Если же данный сюжет – не позднейшее творение, а наоборот – почти «вымерший» архаический вариант, то ценность его в том, что это – единственный фольклорный сюжет, не связывающий Кащея с амурными делами. Остальные – это или он кого-то похищает, или наоборот – у него увозят невесту (в былине об Иване Годиновиче). Получается, что этот персонаж когда-то играл более важную роль в фольклоре, и только впоследствии эта роль была средуцирована к образу неудачливого любовника. А то, что Кащей в данном былинном варианте – действительно тот персонаж, который нас интересует, а не его тезка (например, Н.В.Новиков [1974: 193] пишет о сказочных сюжетах, где Кащей дублирует других отрицательных персонажей), видно из сходства рассматриваемого варианта с другими сюжетами, в которых исконность Кащея несомненна. Его пиратское корыстолюбие находит свою параллель в «первой» сказке. То, что пирату пришлось побывать в руках у Казарина «на положении пленника» сходно с коллизией «второй». А с былиной об Иване Годиновиче аналогично место действия – Днепр (Иван дрался с Кащеем где-то между Черниговом и Киевом).
Предварительное замечание
Рассмотрев вышеуказанные фольклорные источники, можно сделать, казалось бы второстепенный, но довольно немаловажный вывод: совершенно несостоятельным является характеристика Кащея как «колдуна-чародея» (например, [Мифология 1998: статья о нем]). Способности Кащея в фольклоре обладают как раз низшей степенью волшебства. В былине у него вообще отсутствуют какие-либо способности к этому (ср. по контрасту с обстоятельствами его смерти, даже Настасью он уговорил помочь ему, используя только рациональные, причем, вполне убедительные аргументы).
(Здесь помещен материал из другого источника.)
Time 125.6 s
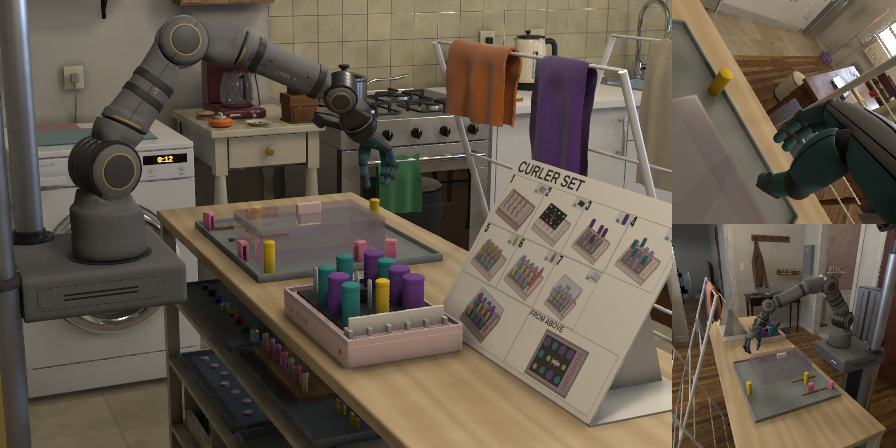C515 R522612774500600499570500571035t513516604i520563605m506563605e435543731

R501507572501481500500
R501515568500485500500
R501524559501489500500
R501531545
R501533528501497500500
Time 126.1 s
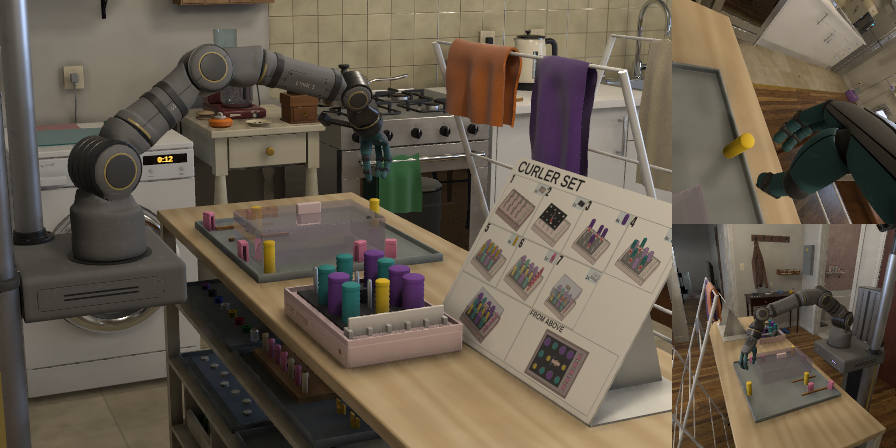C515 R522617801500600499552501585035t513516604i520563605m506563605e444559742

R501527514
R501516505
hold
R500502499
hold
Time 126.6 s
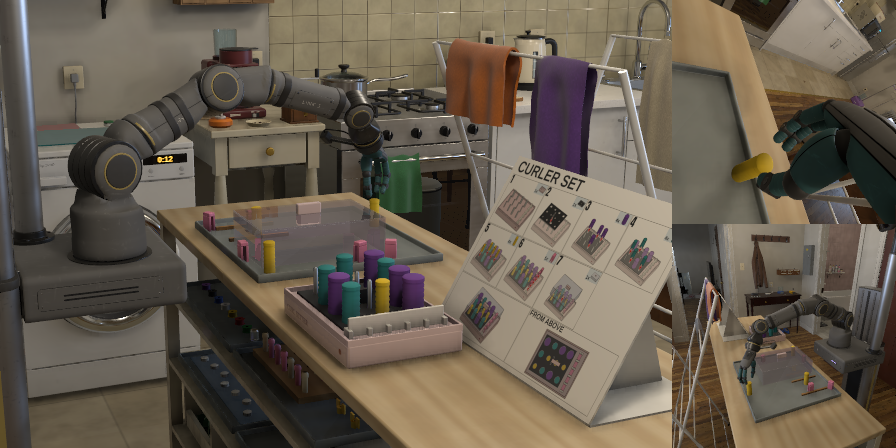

Во «второй» (волшебной!) сказке его сверхъестественные способности не идут ни в какое сравнение со способностями остальных персонажей. Освобожденный, он «вихрем вылетел в окно» [Афанасьев 1958 т.1: 377], но зачем ему это было нужно? Скорее, здесь следует видеть обычную метафору (ср. современное: «пулей вылетел за дверь»). И даже указывается [там же: 378], что и коня волшебного он достал у Бабы-Яги. Остальные детали его описания –характеристики физически сильного человека и умелого воина (для сравнения – главного героя в этой сказке даже оживляют из мёртвых). А в «первой» сказке, кроме пресловутой «смерти в яйце», у него, практически, нет ничего волшебного (А.Н.Афанасьев приводит три варианта этой сказки [1958 т.1: 358-376], но во всех трех из них Кащей просто «приехал и увез» женщину без всякого сообщения о сверхъестественных действиях или превращениях.